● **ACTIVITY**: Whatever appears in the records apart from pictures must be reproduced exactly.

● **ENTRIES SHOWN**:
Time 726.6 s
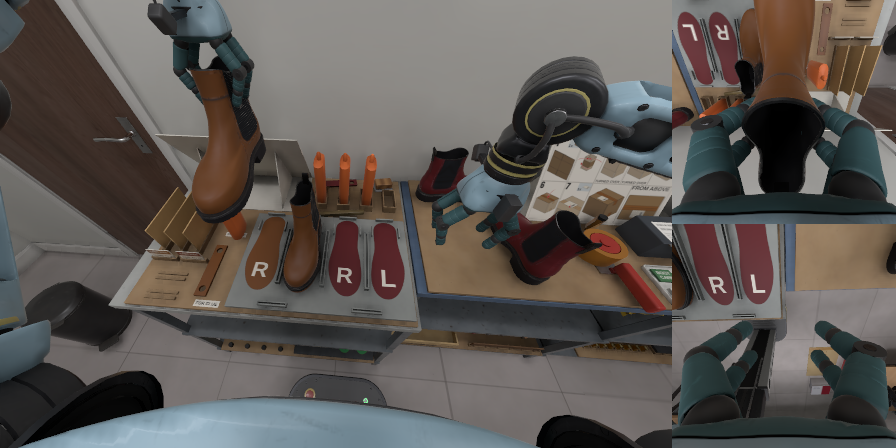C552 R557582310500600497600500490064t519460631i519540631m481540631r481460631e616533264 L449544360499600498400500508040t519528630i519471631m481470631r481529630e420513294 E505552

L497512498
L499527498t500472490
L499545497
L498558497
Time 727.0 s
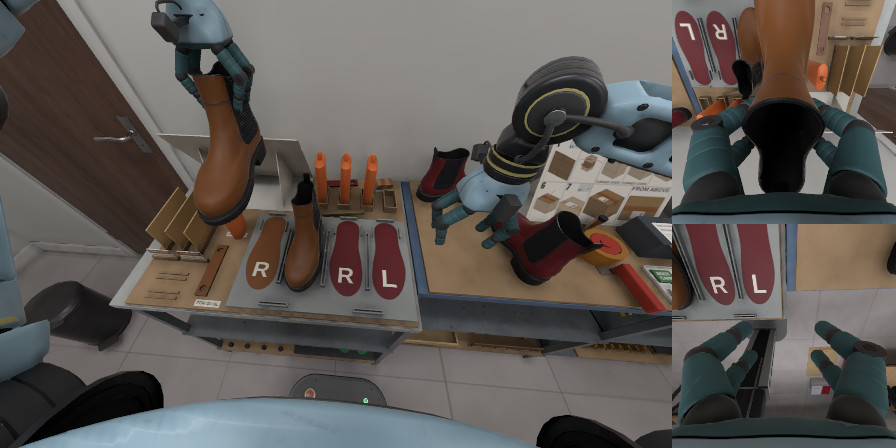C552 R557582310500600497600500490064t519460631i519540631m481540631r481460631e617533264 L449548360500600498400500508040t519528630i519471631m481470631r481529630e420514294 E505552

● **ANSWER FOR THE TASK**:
Time 726.6 s
C552 R557582310500600497600500490064t519460631i519540631m481540631r481460631e616533264 L449544360499600498400500508040t519528630i519471631m481470631r481529630e420513294 E505552

L497512498
L499527498t500472490
L499545497
L498558497
Time 727.0 s
C552 R557582310500600497600500490064t519460631i519540631m481540631r481460631e617533264 L449548360500600498400500508040t519528630i519471631m481470631r481529630e420514294 E505552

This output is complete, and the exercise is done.